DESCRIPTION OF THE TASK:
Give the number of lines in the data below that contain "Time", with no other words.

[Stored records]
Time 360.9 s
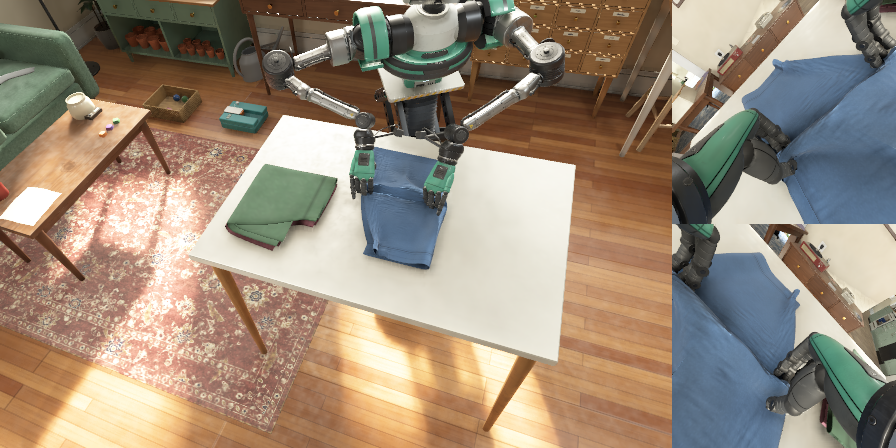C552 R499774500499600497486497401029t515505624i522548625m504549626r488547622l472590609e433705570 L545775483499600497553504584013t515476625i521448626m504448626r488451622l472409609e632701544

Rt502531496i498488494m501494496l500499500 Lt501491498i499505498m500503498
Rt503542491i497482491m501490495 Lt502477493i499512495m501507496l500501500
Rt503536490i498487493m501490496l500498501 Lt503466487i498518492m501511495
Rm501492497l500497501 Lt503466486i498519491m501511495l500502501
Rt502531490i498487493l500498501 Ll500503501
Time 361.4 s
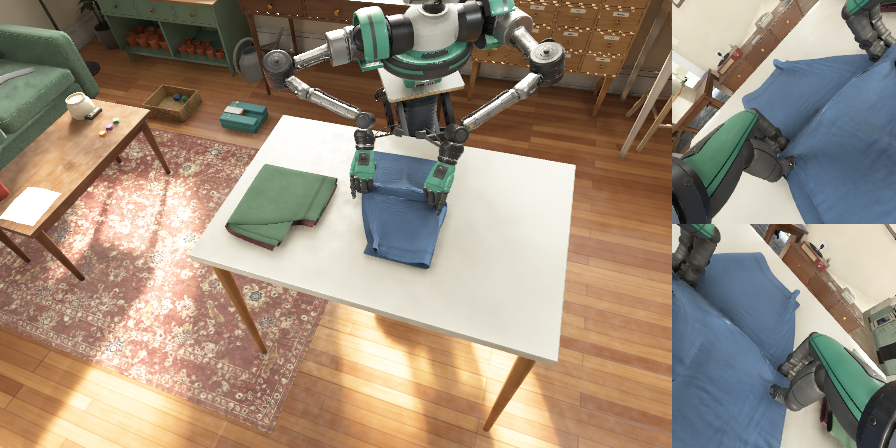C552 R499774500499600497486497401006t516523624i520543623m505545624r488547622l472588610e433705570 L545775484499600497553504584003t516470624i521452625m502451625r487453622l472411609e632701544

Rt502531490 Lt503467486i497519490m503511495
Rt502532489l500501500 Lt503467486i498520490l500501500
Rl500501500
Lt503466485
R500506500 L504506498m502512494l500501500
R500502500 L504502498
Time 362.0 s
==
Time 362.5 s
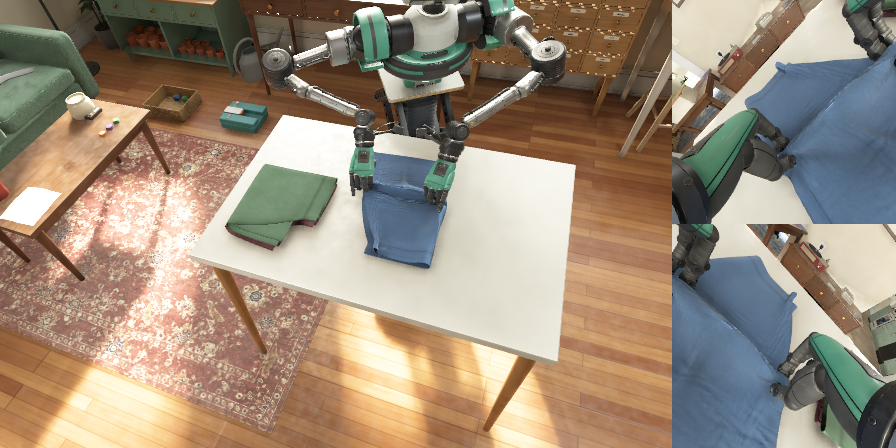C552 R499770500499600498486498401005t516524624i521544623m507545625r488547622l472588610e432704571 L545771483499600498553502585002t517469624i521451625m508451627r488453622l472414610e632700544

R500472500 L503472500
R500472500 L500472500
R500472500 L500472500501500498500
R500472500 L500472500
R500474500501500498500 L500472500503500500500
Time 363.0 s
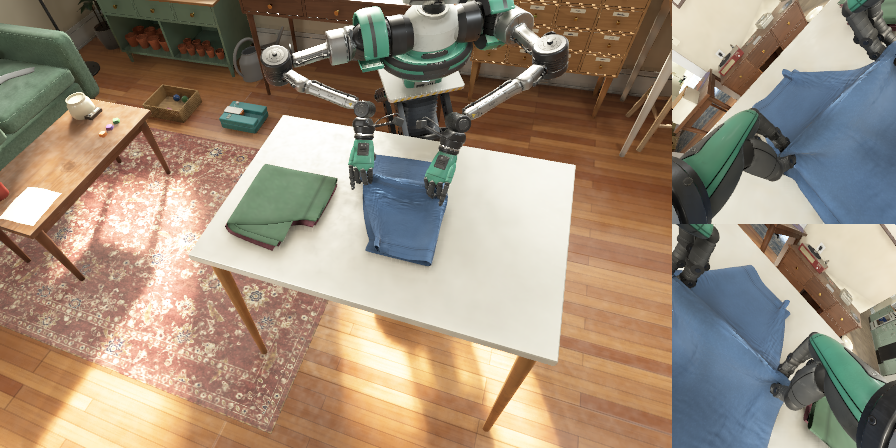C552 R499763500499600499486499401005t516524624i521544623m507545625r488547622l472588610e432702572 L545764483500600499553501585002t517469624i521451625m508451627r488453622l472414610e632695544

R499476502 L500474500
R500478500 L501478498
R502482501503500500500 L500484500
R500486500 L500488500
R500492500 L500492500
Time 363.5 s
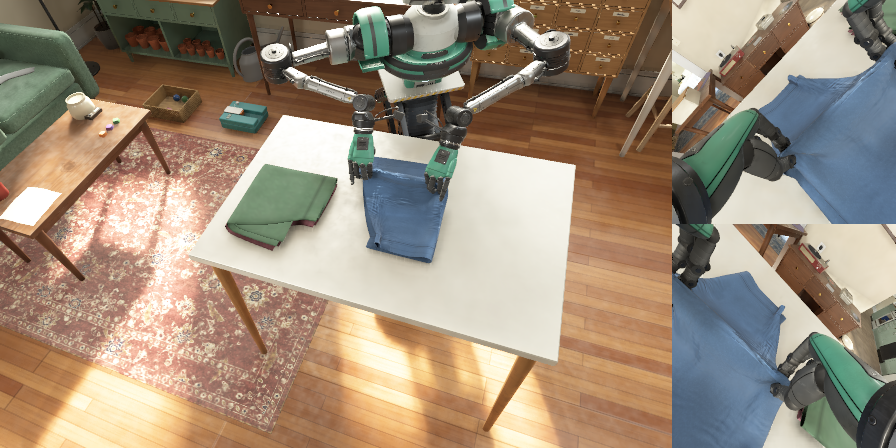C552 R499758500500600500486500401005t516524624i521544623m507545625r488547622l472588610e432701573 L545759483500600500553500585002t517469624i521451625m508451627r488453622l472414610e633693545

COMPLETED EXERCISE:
6